8. Rejection

540 63 3
                                    

"Sen, Sen! Bangun woi, kebo!"

"CHASEN!" Jinendra teriak di sebelah telinga Chasen, dan Naufal mengusapkan tangan basahnya di wajah pria tampan itu.

"Uhuk! Sialan lo!" Chasen mengambil tisu dan mengusap wajahnya, lalu mengusap-usap telinganya yang terasa agak pengang. "Kenapa, sih? Gue lagi mimpi indah sama doi."

"Doi pala lo lima, itu lihat dulu!" Jinendra menunjuk ke arah seorang gadis yang tampak bersemangat menarik pria yang berwajah datar. "Itu Dafi, kan?

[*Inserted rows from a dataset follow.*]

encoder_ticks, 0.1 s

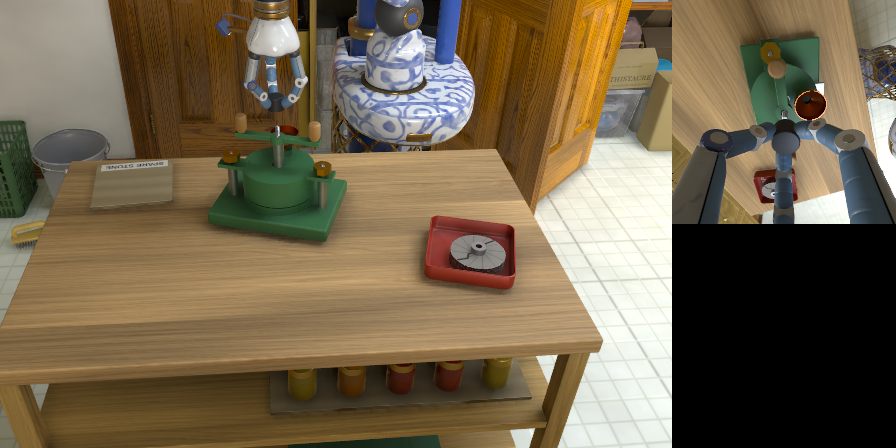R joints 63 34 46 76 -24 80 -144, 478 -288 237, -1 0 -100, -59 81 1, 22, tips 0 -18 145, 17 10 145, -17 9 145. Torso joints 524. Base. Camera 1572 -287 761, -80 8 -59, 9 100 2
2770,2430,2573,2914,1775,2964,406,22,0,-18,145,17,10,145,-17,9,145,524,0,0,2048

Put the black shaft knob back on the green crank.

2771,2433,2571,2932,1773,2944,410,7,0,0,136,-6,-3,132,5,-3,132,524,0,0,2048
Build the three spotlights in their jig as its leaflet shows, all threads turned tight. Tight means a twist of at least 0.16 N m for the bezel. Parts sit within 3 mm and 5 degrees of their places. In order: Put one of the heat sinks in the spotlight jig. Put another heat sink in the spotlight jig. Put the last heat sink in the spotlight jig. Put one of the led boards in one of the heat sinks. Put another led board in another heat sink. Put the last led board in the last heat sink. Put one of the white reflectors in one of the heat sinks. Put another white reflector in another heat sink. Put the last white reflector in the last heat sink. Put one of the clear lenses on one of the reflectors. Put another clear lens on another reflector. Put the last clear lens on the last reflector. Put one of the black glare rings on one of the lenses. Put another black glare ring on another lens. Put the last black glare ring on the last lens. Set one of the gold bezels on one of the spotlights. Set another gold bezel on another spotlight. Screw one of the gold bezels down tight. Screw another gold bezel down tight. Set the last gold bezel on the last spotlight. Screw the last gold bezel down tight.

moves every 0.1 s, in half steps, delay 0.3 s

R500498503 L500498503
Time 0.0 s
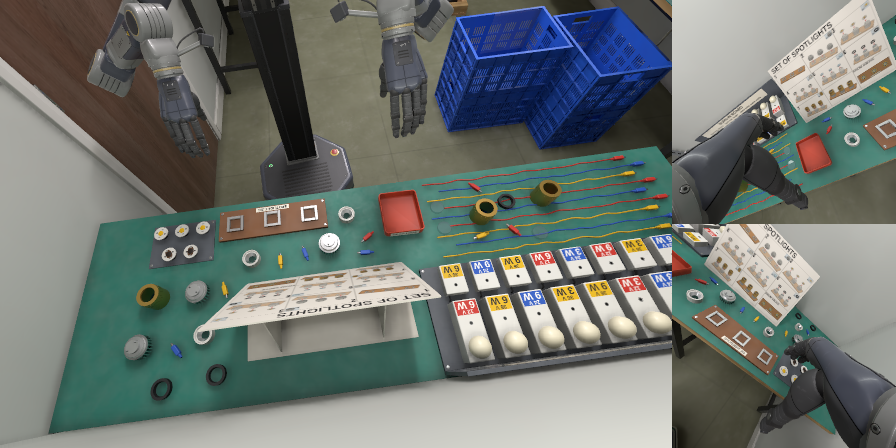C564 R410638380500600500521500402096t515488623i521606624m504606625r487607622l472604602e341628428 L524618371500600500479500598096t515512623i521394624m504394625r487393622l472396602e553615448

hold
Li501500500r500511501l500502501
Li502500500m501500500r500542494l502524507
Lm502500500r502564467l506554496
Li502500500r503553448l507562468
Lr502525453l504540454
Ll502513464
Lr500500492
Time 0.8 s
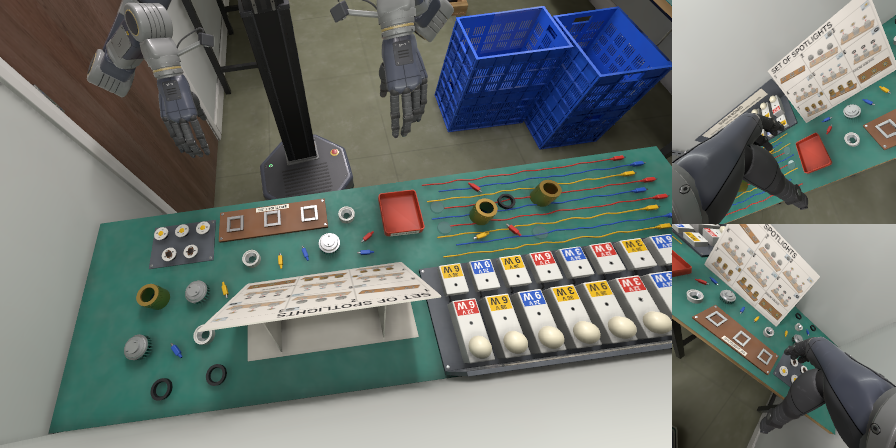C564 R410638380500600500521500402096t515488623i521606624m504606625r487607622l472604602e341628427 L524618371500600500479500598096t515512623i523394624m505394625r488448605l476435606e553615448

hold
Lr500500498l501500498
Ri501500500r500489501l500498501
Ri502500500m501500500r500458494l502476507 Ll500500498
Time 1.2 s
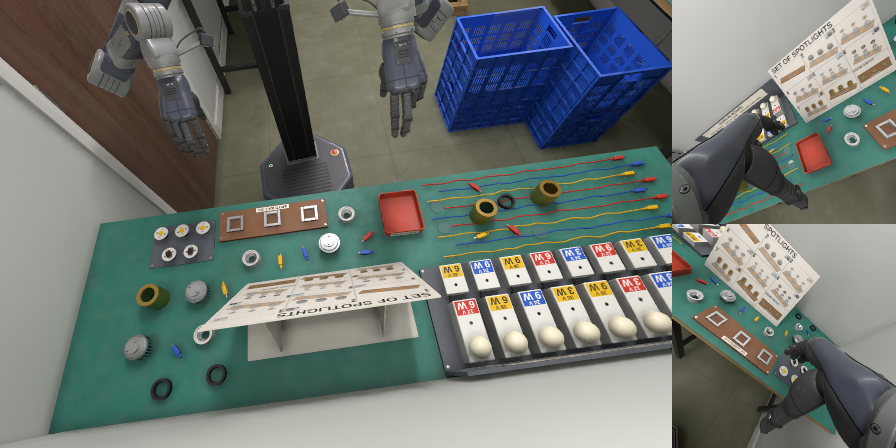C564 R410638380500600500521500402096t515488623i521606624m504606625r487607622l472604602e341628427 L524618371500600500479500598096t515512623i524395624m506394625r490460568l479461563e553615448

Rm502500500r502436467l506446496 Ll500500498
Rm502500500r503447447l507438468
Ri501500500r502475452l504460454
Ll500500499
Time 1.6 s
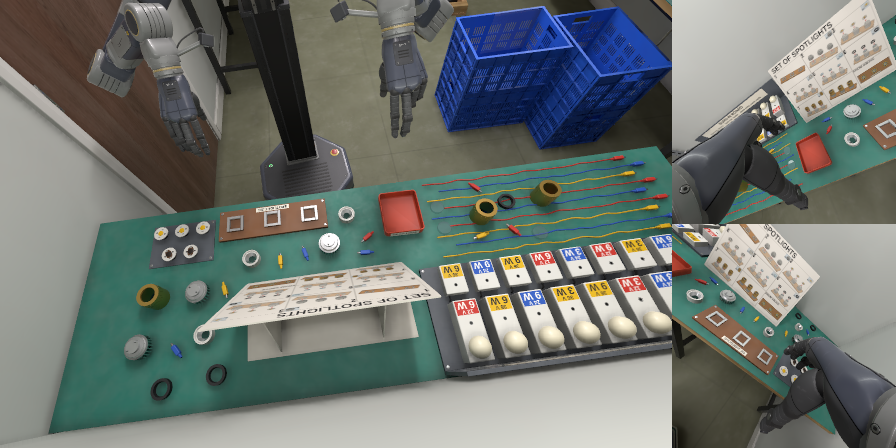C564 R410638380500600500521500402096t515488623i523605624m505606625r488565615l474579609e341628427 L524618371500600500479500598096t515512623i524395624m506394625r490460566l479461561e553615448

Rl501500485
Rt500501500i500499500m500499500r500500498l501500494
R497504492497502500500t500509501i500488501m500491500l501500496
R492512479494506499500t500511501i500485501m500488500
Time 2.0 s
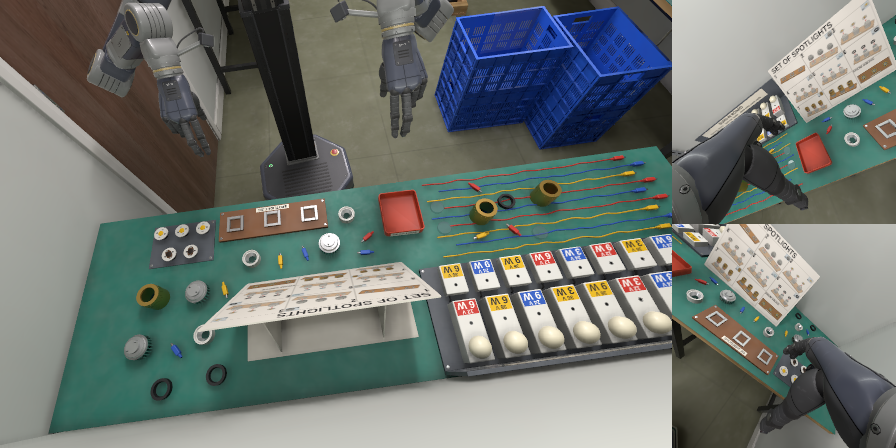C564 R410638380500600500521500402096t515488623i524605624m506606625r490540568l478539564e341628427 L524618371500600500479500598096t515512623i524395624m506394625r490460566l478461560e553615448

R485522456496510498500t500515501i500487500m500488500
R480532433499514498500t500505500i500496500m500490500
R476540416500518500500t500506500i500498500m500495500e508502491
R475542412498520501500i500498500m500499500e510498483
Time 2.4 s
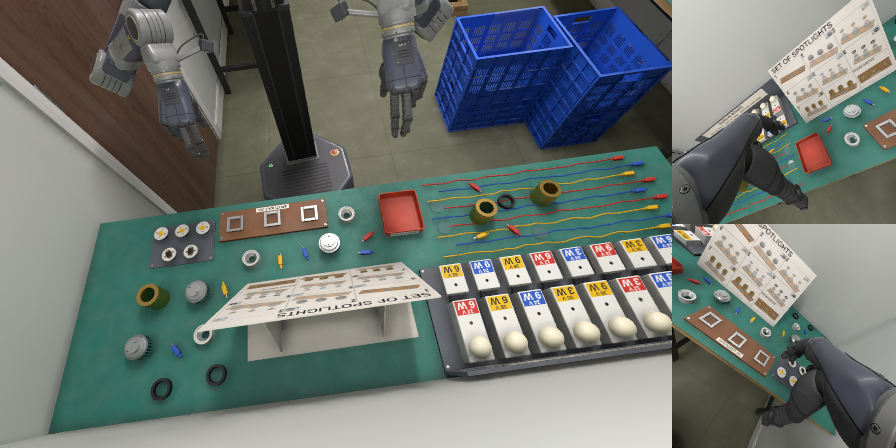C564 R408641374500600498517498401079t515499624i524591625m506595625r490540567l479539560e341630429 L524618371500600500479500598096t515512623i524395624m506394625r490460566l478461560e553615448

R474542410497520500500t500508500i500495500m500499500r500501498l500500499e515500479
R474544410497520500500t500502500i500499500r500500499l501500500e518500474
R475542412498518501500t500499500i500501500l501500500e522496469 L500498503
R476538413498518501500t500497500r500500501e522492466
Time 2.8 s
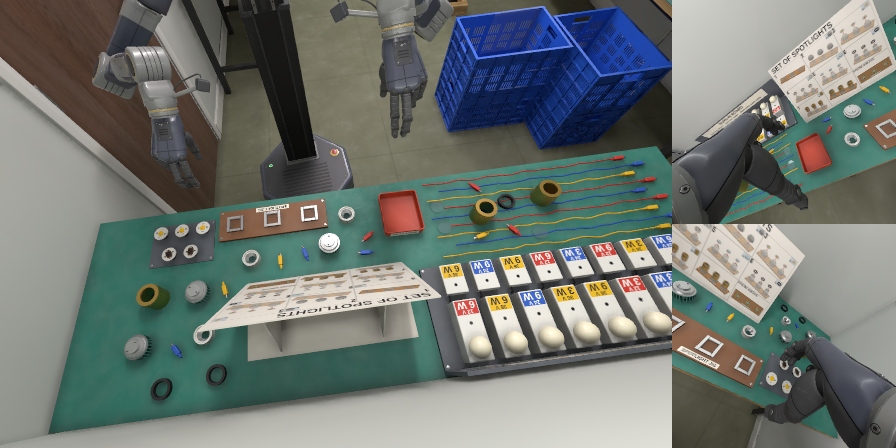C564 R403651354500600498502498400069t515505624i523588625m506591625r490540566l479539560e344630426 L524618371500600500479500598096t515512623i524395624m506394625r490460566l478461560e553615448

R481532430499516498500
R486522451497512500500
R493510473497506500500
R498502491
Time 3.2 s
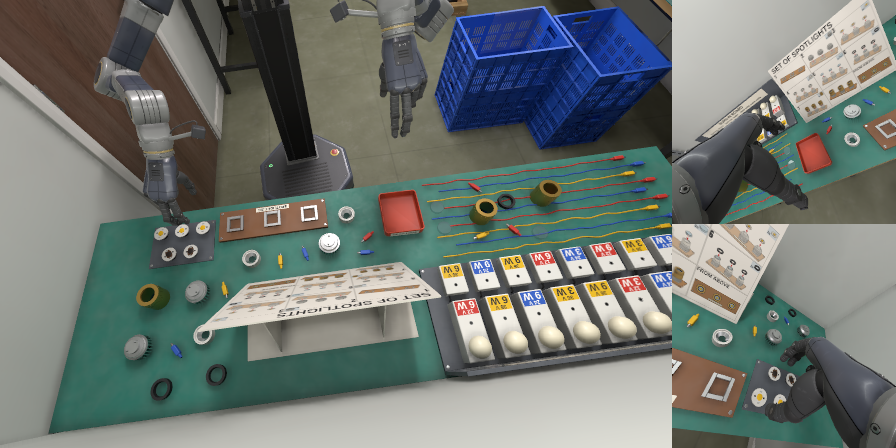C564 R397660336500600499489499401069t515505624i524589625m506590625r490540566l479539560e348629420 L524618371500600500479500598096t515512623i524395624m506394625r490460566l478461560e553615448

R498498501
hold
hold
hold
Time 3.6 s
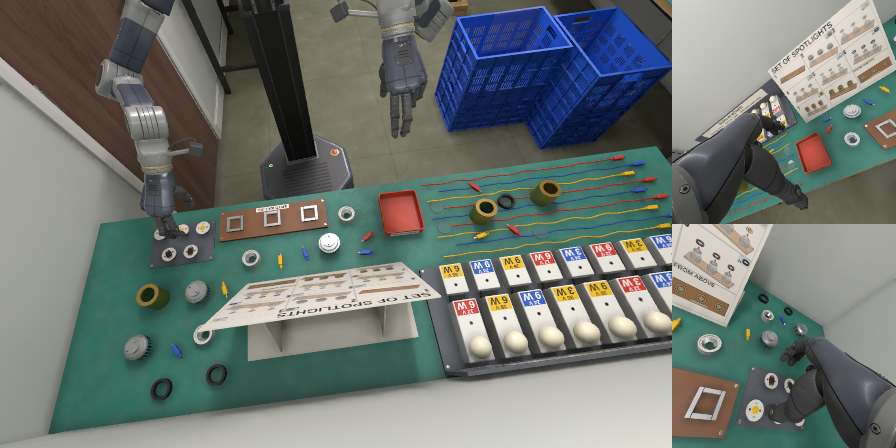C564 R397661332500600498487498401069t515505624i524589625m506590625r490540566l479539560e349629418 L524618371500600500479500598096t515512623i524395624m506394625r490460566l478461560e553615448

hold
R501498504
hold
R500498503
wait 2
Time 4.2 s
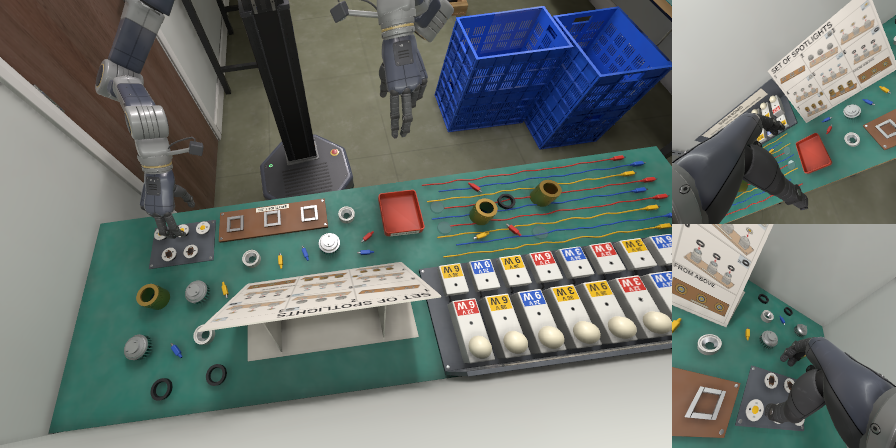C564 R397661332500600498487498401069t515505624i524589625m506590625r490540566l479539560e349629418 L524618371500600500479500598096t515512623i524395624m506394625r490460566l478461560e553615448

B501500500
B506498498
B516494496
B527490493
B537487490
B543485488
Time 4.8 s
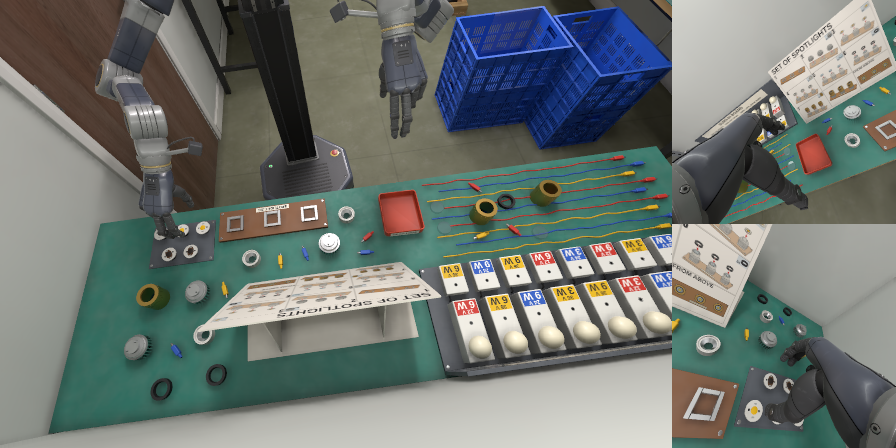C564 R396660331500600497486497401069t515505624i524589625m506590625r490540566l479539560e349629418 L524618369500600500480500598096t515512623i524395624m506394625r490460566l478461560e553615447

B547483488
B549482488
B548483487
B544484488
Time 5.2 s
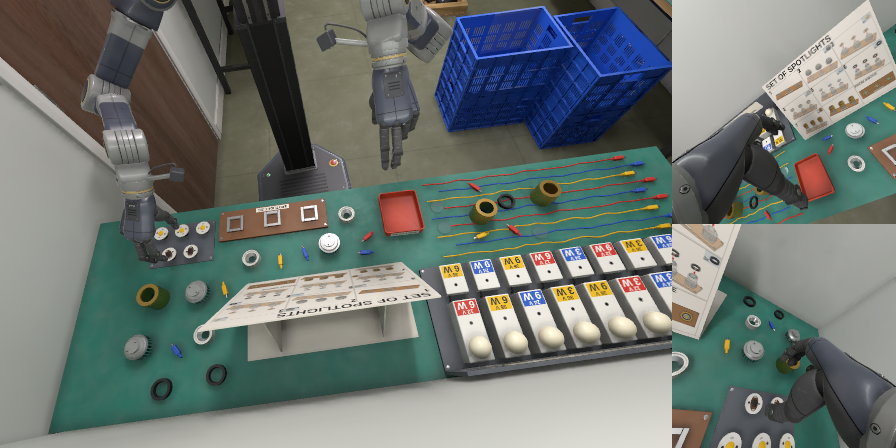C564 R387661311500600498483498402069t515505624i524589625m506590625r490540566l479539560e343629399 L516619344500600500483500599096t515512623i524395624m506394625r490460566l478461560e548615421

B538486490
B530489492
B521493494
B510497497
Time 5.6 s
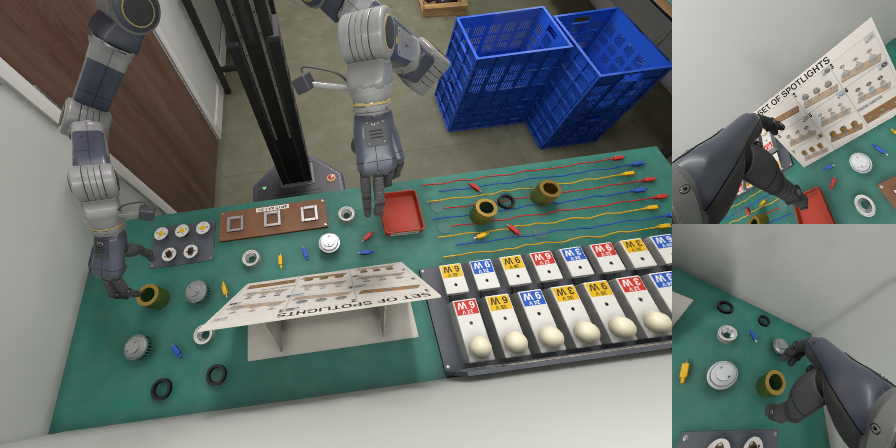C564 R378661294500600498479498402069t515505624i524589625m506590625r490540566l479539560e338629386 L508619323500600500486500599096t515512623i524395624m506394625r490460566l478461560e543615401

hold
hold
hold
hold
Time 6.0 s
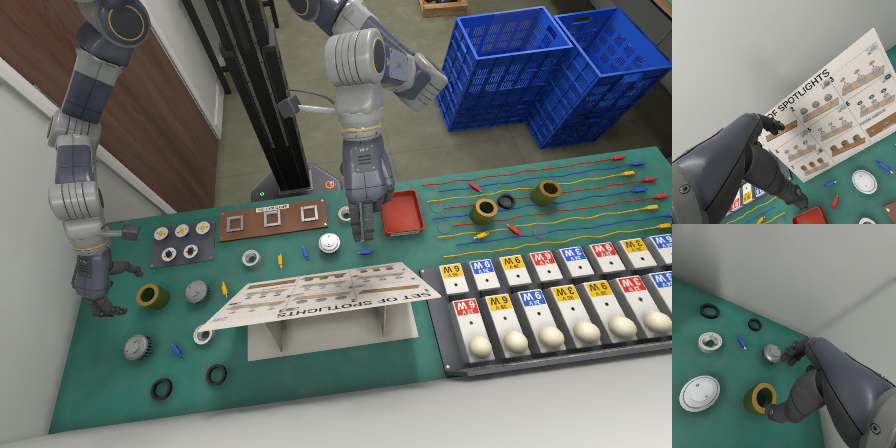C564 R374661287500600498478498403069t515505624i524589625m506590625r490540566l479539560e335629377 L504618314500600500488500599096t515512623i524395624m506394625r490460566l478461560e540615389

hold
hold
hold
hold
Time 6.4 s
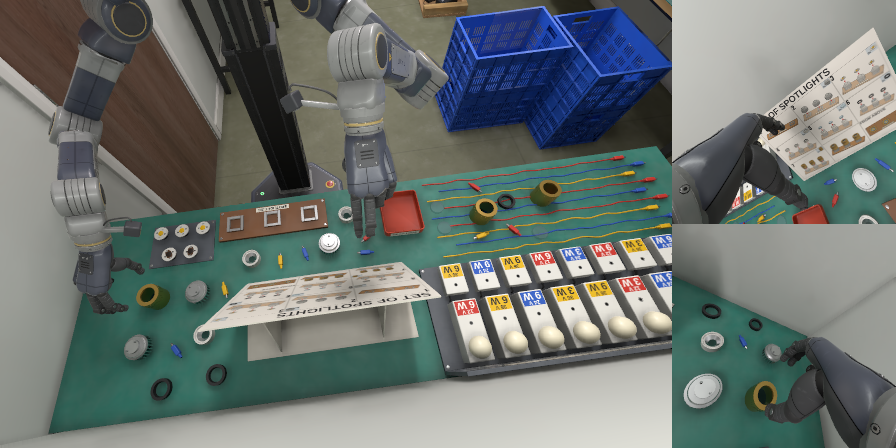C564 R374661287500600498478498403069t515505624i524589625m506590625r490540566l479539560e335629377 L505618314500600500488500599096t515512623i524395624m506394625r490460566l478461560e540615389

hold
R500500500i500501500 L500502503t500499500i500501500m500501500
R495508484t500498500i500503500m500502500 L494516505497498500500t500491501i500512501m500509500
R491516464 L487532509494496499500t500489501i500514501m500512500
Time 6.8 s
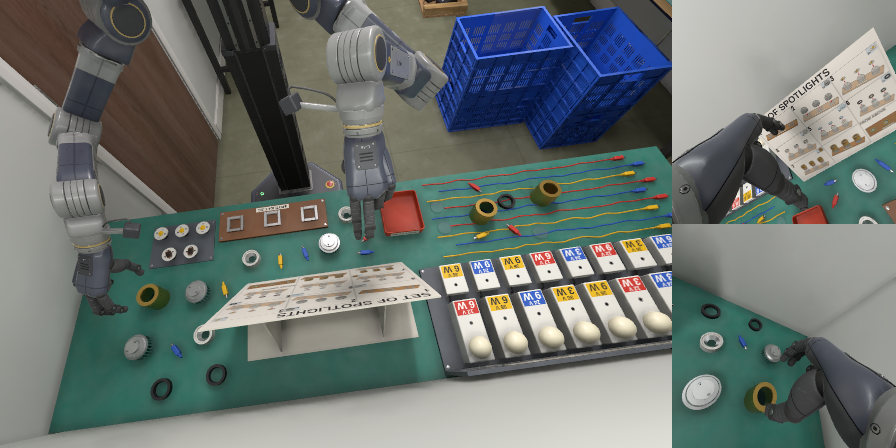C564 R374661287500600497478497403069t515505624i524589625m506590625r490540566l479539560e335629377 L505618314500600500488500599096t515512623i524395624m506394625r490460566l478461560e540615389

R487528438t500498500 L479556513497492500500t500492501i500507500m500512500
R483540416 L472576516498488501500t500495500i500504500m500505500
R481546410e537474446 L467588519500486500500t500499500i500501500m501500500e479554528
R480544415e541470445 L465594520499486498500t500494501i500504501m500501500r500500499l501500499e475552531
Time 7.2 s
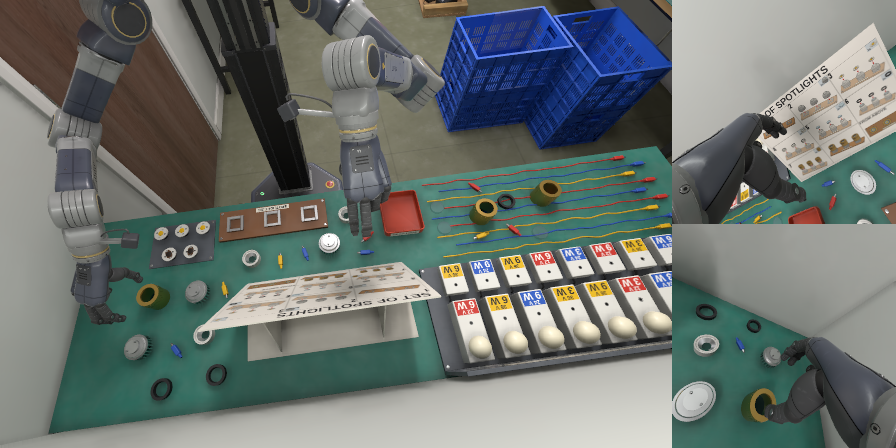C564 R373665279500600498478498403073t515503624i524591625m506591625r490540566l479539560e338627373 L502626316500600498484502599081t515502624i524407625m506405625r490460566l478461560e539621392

Yang katanya anak cupu?"

"Wow, dia bisa megang, ralat, dipegang dan ditarik sama primadona sekolah. How lucky?!" Giyo hampir membuat Chasen melemparkan gelas berisi limun milik Jinendra ke arah wajahnya. "Eits, calm down bro, jangan gue yang lo jadiin sasaran."

Chasen mengepalkan tangannya, ia membuang muka dan membawa tas kecilnya meninggalkan cafetaria, paling Giyo atau Jinendra yang akan membayar makanannya, Naufal adalah orang yang cukup pelit jika masalah itu.

"CHASEN! WOI! Wait!" teriak Jinendra yang langsung ditoyor Naufal.

"Nggak usah teriak juga, bego!"

>><<

Rasel sudah berulang kali menguap di ruang yang sunyi ini. Tapi, tampaknya Dafi tidak memperhatikannya dan sudah asik dengan buku setebal tembok sekolahan—oke, terlalu lebay, tapi Rasel bersumpah buku itu tebal sekali. Bagaimana bisa Dafi begitu kuat membaca buku setebal itu?

"Ngapain lihatin? Ganteng?"

Ups, ia ketahuan.

"Apaan, gue-gue—"

"Lanjutin."

Rasel mencebikkan bibir. "Ih, gue capek ah bacanya." Rasel menutup buku itu dan memberikannya kepada Dafi lagi. "Laper Daf, pengen makan. Cafetaria, yuk!"

Dafi menggeleng, ia paling malas jika harus ke tempat ramai seperti itu. Terkadang ia ke sana jika Ezar dan Jero menariknya, atau karena ia ingin membeli sekaleng soda.

"Ih, ayo dong. Please, gue laper banget," rengek Rasel.

Dafi menghela napas. Ia paling tidak suka mendengar rengekan, makanya Ezar dan Jero selalu berhasil menarik pria ini.

"Oke, tapi—" ucapan Dafi terpotong karena Rasel sudah menarik pria itu keluar dari perpustakaan. Dafi tersenyum kecil melihat Rasel yang antusias sekali, padahal gadis ini hanya ingin makan.

Mereka sampai di cafetaria, beruntung cafetaria sedang kosong saat ini. Entah kenapa sebabnya, tapi Dafi bersyukur dalam hati. Mereka duduk di pojok cafetaria, di mana memang hanya tersedia satu meja dan dua kursi, sepertinya pihak sekolah tahu kalau muridnya ada yang suka mojok, atau bucin.

"Dany mau apa?"

"Da-ny?" ucap Dafi heran, Rasel menganggukan kepalanya semangat.

"Kan cewek itu punya panggilan ke lo, ya udah gue panggil Dany aja."

Dany for Dafi Honey, hihihi. Rasel Bahagia sendiri dalam hati.

Dafi tertawa kecil, membuat Rasel sempat menganga melihatnya. Dafi memang tampan jika tertawa, oh, bahkan tersenyum pun sudah membuat Rasel berdebar. Tapi, tak sampai sepuluh detik, tawa Dafi kembali menjadi datar.

"Soda aja," jawab pria itu, Dafi mengambil earpbuds, dan menyalakan MP3. Rasel menarik salah satu earbuds itu, membuat Dafi berdecak sebal. "Kenapa?"

"Masa soda sih?! Nggak boleh! Harus makanan, mau apa?"

"Soda," balas Dafi datar, Rasel mengembungka pipi, ia menarik kedua pipi Dafi karena gemas. "Dibilang jangan soda! Makanan!"